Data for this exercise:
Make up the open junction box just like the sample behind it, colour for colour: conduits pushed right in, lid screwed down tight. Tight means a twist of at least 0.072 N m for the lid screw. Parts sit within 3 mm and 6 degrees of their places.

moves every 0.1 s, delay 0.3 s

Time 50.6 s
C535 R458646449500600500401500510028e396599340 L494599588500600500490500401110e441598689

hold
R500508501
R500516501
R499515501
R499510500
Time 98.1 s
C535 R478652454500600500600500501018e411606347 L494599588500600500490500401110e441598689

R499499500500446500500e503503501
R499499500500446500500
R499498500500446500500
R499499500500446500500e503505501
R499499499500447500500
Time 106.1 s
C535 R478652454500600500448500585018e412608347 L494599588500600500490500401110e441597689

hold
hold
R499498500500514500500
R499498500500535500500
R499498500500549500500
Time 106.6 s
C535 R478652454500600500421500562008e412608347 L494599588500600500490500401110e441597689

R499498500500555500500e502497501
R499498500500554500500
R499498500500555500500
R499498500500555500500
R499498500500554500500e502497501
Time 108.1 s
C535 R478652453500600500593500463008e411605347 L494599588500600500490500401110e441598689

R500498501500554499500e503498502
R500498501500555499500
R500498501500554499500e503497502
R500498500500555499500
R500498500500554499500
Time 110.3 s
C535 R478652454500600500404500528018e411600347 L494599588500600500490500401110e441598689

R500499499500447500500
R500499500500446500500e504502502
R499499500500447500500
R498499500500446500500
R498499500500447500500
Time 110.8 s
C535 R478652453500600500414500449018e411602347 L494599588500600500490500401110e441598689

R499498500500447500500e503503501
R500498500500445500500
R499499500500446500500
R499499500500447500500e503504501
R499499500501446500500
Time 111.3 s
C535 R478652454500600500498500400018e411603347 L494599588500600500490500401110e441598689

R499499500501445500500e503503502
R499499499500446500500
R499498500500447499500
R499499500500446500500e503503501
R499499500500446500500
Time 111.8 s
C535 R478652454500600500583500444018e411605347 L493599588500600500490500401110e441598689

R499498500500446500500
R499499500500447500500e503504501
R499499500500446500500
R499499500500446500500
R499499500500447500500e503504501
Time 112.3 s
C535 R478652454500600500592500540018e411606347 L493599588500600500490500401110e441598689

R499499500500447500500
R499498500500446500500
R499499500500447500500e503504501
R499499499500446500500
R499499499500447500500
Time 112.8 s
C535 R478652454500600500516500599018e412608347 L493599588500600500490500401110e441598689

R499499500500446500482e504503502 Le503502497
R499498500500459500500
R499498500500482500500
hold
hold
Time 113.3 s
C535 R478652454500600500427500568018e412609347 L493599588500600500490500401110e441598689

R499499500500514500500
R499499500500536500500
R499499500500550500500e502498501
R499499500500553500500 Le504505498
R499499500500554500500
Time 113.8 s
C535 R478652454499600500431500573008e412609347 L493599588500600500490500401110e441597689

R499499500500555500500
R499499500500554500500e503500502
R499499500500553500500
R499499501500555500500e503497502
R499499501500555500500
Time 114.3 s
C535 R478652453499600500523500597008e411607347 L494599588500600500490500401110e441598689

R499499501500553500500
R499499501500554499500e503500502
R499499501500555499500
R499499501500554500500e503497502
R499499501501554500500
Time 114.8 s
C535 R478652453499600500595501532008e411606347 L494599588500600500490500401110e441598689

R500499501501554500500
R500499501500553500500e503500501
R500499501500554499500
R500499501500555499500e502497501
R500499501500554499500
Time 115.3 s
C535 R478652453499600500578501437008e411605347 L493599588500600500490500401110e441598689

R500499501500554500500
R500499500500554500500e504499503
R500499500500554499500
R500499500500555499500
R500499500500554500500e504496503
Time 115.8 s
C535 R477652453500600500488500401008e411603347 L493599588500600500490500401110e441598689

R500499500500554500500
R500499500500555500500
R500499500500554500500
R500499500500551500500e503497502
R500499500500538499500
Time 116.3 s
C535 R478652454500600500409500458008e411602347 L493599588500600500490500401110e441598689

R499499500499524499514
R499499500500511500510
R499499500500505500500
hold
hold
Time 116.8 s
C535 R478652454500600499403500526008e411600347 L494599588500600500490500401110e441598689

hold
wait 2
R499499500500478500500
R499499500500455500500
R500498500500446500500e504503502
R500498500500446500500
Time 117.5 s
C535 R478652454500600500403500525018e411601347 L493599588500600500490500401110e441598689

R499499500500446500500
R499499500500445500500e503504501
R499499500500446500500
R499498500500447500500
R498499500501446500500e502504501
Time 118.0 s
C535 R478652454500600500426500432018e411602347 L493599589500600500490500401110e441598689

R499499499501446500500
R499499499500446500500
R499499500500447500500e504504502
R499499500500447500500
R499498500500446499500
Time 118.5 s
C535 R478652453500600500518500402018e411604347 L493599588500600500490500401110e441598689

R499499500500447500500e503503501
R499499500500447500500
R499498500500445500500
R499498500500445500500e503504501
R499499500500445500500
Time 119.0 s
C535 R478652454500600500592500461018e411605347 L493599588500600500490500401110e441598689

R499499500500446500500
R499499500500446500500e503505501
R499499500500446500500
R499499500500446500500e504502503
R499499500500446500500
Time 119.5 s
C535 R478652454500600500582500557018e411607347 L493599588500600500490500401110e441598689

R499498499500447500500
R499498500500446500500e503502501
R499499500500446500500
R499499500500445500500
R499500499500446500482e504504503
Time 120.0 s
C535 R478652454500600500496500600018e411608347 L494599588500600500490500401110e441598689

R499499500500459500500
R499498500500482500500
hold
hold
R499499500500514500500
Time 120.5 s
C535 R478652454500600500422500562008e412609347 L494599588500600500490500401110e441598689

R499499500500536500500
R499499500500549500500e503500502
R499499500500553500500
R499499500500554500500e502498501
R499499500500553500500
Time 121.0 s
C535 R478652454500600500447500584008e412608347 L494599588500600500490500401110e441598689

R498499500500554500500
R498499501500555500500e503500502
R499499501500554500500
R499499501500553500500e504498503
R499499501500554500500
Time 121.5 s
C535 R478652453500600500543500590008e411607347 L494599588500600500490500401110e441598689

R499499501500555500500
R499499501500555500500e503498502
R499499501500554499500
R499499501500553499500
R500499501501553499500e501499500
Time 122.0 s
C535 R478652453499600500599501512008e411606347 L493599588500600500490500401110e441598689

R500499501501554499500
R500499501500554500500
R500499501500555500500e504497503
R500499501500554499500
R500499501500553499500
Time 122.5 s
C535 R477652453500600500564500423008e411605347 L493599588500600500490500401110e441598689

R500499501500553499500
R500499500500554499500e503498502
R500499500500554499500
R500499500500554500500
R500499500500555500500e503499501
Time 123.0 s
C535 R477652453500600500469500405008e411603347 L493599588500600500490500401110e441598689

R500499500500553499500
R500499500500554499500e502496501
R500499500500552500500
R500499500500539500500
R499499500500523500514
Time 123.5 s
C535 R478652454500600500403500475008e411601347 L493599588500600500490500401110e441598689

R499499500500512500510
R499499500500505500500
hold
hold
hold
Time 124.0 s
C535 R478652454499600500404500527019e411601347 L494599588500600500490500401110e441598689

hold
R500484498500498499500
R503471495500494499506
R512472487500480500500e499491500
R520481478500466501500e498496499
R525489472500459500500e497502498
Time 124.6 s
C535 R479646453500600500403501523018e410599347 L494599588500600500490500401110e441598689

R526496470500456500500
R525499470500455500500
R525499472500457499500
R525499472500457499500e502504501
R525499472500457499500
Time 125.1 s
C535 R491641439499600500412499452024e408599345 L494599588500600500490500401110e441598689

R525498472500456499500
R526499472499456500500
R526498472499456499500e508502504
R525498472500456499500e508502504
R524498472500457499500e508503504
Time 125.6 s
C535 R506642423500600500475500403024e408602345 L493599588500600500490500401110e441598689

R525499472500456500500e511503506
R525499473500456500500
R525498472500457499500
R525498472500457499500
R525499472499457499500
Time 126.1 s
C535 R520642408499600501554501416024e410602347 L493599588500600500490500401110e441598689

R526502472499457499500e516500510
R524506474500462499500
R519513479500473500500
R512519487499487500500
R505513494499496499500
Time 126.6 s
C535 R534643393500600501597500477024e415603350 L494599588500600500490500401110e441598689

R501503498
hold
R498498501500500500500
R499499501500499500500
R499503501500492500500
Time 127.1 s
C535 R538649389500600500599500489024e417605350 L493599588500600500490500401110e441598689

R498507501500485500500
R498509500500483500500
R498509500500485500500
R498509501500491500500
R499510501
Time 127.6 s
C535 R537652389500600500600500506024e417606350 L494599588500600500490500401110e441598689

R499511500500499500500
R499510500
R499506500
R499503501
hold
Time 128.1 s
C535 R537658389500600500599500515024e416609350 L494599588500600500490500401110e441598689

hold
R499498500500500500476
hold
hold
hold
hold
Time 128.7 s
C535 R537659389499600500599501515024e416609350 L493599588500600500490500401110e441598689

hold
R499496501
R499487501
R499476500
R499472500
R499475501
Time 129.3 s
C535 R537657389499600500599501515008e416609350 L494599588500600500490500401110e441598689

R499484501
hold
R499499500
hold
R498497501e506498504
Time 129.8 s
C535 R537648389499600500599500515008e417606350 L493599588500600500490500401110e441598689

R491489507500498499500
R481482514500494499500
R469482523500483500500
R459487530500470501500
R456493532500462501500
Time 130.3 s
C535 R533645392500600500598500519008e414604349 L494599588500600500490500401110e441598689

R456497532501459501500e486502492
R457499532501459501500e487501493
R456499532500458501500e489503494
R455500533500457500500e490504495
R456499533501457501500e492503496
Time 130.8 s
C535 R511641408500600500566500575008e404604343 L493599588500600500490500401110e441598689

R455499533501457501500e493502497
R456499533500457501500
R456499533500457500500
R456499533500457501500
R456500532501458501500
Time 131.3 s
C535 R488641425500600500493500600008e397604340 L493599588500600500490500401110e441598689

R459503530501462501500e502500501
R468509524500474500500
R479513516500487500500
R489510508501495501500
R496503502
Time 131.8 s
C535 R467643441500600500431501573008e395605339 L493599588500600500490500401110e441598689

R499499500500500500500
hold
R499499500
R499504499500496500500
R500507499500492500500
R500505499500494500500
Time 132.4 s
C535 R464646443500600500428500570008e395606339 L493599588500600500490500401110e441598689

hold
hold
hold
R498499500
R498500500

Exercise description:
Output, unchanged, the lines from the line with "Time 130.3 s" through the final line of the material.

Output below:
Time 130.3 s
C535 R533645392500600500598500519008e414604349 L494599588500600500490500401110e441598689

R456497532501459501500e486502492
R457499532501459501500e487501493
R456499532500458501500e489503494
R455500533500457500500e490504495
R456499533501457501500e492503496
Time 130.8 s
C535 R511641408500600500566500575008e404604343 L493599588500600500490500401110e441598689

R455499533501457501500e493502497
R456499533500457501500
R456499533500457500500
R456499533500457501500
R456500532501458501500
Time 131.3 s
C535 R488641425500600500493500600008e397604340 L493599588500600500490500401110e441598689

R459503530501462501500e502500501
R468509524500474500500
R479513516500487500500
R489510508501495501500
R496503502
Time 131.8 s
C535 R467643441500600500431501573008e395605339 L493599588500600500490500401110e441598689

R499499500500500500500
hold
R499499500
R499504499500496500500
R500507499500492500500
R500505499500494500500
Time 132.4 s
C535 R464646443500600500428500570008e395606339 L493599588500600500490500401110e441598689

hold
hold
hold
R498499500
R498500500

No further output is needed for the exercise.